Her graduate research at the University of Minnesota, advised by Dorothy H. Anderson, focused on cultural resource and heritage management within the U.S. Forest Service and their links to ecosystems, culminating in a case study at Mount Hood in Oregon. This work was presented at the International Association for Society and Natural Resources conference and in the society's journal.

== Career ==
After receiving her doctorate, Wang worked at Pennsylvania State University in University Park, Pennsylvania, as an assistant professor of natural resources policy. She left Penn State in 2002 to accept a position at Western Washington University (Western) in Bellingham, Washington. Wang joined Western as an assistant professor, and became an associate professor for the 2006–2007 academic year. She has been a full professor since 2018–2019. A sustainability studies minor was established for the 2015–2016 academic year, and Wang was made the academic program director for sustainability.

Since joining Western, she has taken on multiple roles within the College of the Environment, notably including service as chair of the Department of Environmental Studies (academic years 2018–2019 through 2020–2021) and Department of Urban and Environmental Planning and Policy (academic year 2021–2022). Wang was chair of the environmental studies department during its split into environmental studies and urban and environmental planning and policy; she joined the latter department.

Western's Facing the Future program publishes sustainability curricula for educators. In 2018, Wang authored the second edition of their middle school course resource, Global Sustainability Issues: Population, Poverty, Consumption, and the Environment. This second edition includes a greater emphasis on global climate change and strategies for countering overconsumption.

Also in 2018, the then-president of Western, Sabah Randhawa, honored Wang and others who wrote the university's Sustainability Action Plan with the Team Recognition Award. The Front, a student newspaper at Western, reported in June 2021 that action towards the 2017 Sustainability Action Plan was stalling, largely due to lingering effects of the COVID-19 pandemic and participation in the plan being only voluntary. Wang was a member of the Sustainability Advisory Committee, which wrote the plan. At the time, sustainability at Western was overseen by the Office of Sustainability.
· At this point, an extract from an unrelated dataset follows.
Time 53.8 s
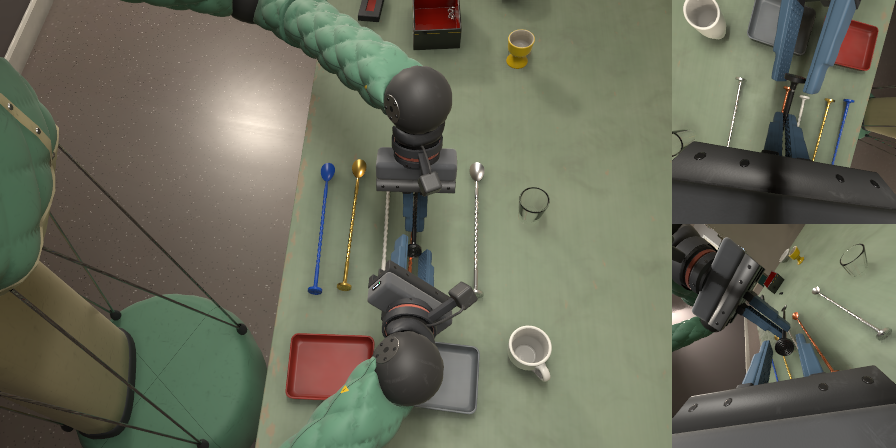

The Office of Sustainability became the Sustainability Engagement Institute after a change in status in 2021. Since its establishment, Wang has served as the institute's director. The institute has been designated by AASHE as a Center for Sustainability Across the Curriculum, in recognition of its "experience organizing sustainability-oriented professional development for [its] own faculty". Within the scope of sustainability at Western, Wang also served as the chair of the President's Sustainability Council from its founding in 2022 until 2024. She is additionally the director of Curriculum for the Bioregion, an initiative at Western aimed at building sustainability into college courses; it includes a curriculum collection hosted by the Science Education Resource Center at Carleton College.
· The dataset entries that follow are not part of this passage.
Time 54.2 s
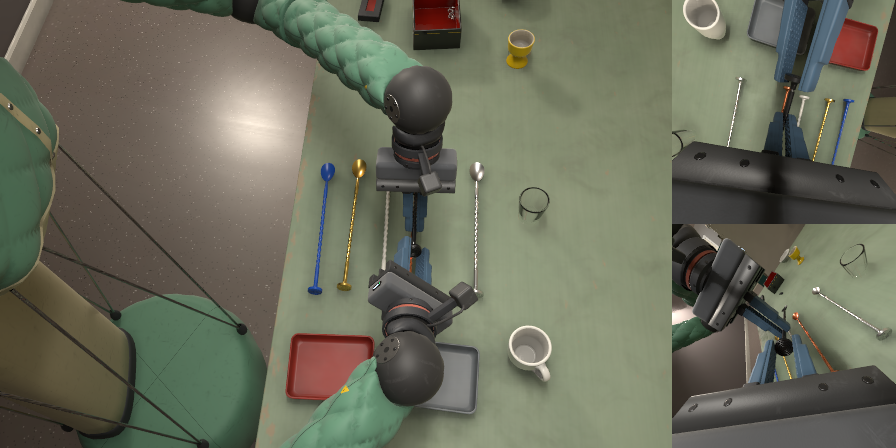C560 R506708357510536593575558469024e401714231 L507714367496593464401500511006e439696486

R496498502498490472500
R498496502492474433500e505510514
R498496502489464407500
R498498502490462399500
Outside of her institution, Wang is an editorial board member for the journal Sustainability and Climate Change, a board of directors member of the Northwest Natural Resource Group, and sits on the Bellingham Public Schools Sustainability Task Force. Wang was also formerly a member of the board of governors of the Sehome Hill Arboretum, which is jointly managed by the City of Bellingham and Western Washington University.

== Teaching and speaking ==
Wang's academic focus includes teaching courses on natural resource policy, sustainability, community-based forestry, and cultural resources management. Guest speakers in Wang's classes have included the recycling manager of a Bellingham-based waste collection company. Although she includes recycling in her curriculum, Wang also advocates for the interpretation that "sustainability is more than recycling" and "more than just the environment". As a member of the academic community, she has also been a registered attendee of multiple conferences, including as a presenter for the 2021 Climate Action Pursuit by Second Nature and speaker at the 2024 Washington Oregon Higher Education Sustainability Conference.
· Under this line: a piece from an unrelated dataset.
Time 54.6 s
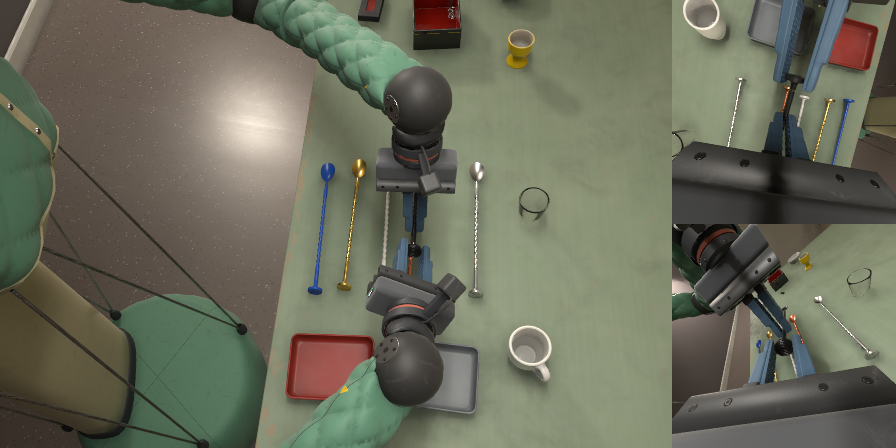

In 2018, after President Donald Trump pardoned participants in the 2016 occupation of the Malheur National Wildlife Refuge, Wang was interviewed by PBS News Weekend as an expert on public lands. She warned that Trump's pardons could embolden future militants to threaten public lands and federal workers.

During the 2020 City of Bellingham Climate Action Week, Wang was one of the "Bellingham celebrities" who appeared on Climate Squares, a local version of Hollywood Squares that aired on the television channel BTV. The event was the closer of the city's action week, and included the mayor of Bellingham among the other panelists.

In her role as the director of the Sustainability Engagement Institute, Wang is also sponsored by the Association for the Advancement of Sustainability in Higher Education as a sustainability consultant. In 2023 and 2024, she hosted a series of workshops at the University of Notre Dame to train faculty in developing academic courses with a focus on sustainability.

In 2024 and 2025, Wang spoke at Sehome High School for their commemorations of Earth Day. Separately, for the 2024 election cycle, Wang gave a statement to the Salish Current in which she explained impacts of the campaign platforms of Washington State Commissioner of Public Lands candidates. In a panel at Sehome for the 2025 Earth Day assembly, Wang stated that election of effective officials can mitigate the impacts of climate change and bring hope to communities. In the panel, Wang referenced as an example how Dave Upthegrove's election as Commissioner of Public Lands will lead to the protection of legacy forests.

== Personal life ==
Wang was the partner of fellow WWU professor Ethan Remmel until his death from metastatic colon cancer in 2011. Their son, Miles, was born in circa 2007. As of 2023, Wang's partner is Dave Tucker, a Bellingham geologist.

== Publications ==
=== Journal articles and book chapters ===
- Wang, Grace A. (1996). "Legislating the past: Cultural resource management in the U.S. forest service"
- Wang, Grace A. (2002). "Heritage Management in the U.S. Forest Service: A Mount Hood National Forest Case Study"
- Clark, William A. (2003). "Conflicting Attitudes Toward Inter-basin Water Transfers in Bulgaria"
- Stedman, Richard (2004). "Integrating Wildlife and Human-Dimensions Research Methods to Study Hunters"
- Wang, Grace A. (2018). "Who Controls the Land? Lessons from Armed Takeover of the Malheur National Wildlife Refuge"
- Wang, Grace (2019). "Viewing the UN SDGs through Core Curriculum in Higher Education"
- Schelhas, John (2024). "Opening Windows"

=== Books ===
- Wang, Grace A. (2018). "Global Sustainability Issues: Population, Poverty, Consumption, and the Environment"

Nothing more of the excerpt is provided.